Search code examples
razureazure-data-lakemicrosoft-r

readLines equivalent when using Azure Data Lakes and R Server together


Using R Server, I want to simply read raw text (like readLines in base) from an Azure Data Lake. I can connect and get data like so:

library(RevoScaleR)

rxSetComputeContext("local")

oAuth <- rxOAuthParameters(params)
hdFS <- RxHdfsFileSystem(params)

file1 <- RxTextData("/path/to/file.txt", fileSystem = hdFS)

RxTextData doesn't actually go and get the data once that line is executed, it works as more of a symbolic link. When you run something like:

rxSummary(~. , data=file1)

Then the data is retrieved from the data lake. However, it is always read in and treated as a delimited file. I want to either:

  1. Download the file and store it locally with R code (preferably not).
  2. Use some sort of readLines equivalent to get the data from but read it in 'raw' so that I can do my own data quality checks.

Does this functionality exist yet? If so, how is this done?

EDIT: I have also tried:

returnDataFrame = FALSE

inside RxTextData. This returns a list. But as I've stated, the data isn't read in immediately from the data lake until I run something like rxSummary, which then attempts to read it as a regular file.

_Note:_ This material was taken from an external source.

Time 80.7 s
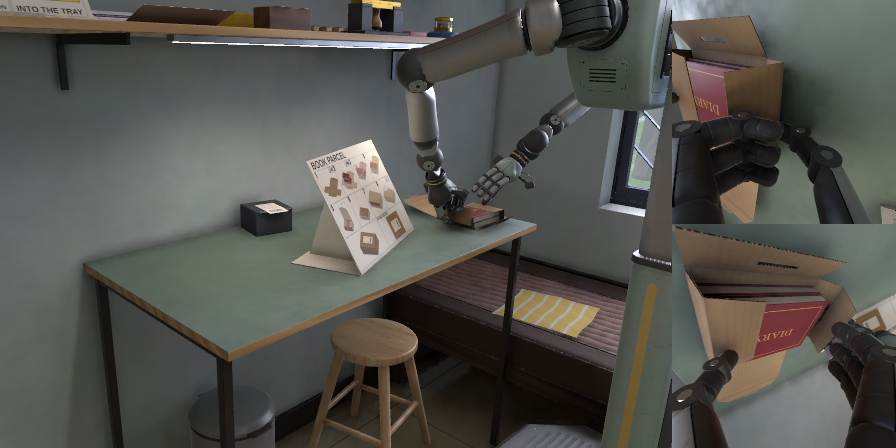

Context: I have a "bad" CSV file containing line feeds inside double quotes. This causes RxTextData to break. However, my script detects these occurrences and fixes them accordingly. Therefore, I don't want RevoScaleR to read in the data and try and interpret the delimiters.


Solution

  • I found a method of doing this by calling the Azure Data Lake Store REST API (adapted from a demo from Hadley Wickham's httr package on GitHub):

    library(httpuv)
    library(httr)
    
    # 1. Insert the app name ----
    app_name <- 'Any name'
    
    # 2. Insert the client Id ----
    client_id <- 'clientId'
    
    # 3. API resource URI ----
    resource_uri <- 'https://management.core.windows.net/'
    
    # 4. Obtain OAuth2 endpoint settings for azure. ----
    azure_endpoint <- oauth_endpoint(
        authorize = "https://login.windows.net/<tenandId>/oauth2/authorize",
        access = "https://login.windows.net/<tenandId>/oauth2/token"
        )
    
    # 5. Create the app instance ----
    myapp <- oauth_app(
      appname = app_name,
      key = client_id,
      secret = NULL
      )
    
    # 6. Get the token ----
    mytoken <- oauth2.0_token(
        azure_endpoint, 
        myapp,
        user_params = list(resource = resource_uri),
        use_oob = FALSE,
        as_header = TRUE,
        cache = FALSE
        )
    
    # 7. Get the file. --------------------------------------------------------
    test <- content(GET(
          url = "https://accountName.azuredatalakestore.net/webhdfs/v1/<PATH>?op=OPEN",
          add_headers(
            Authorization = paste("Bearer", mytoken$credentials$access_token),
            `Content-Type` = "application/json"
            )
      )) ## Returns as a binary body.
    
    df <- fread(readBin(test, "character")) ## use readBin to convert to text.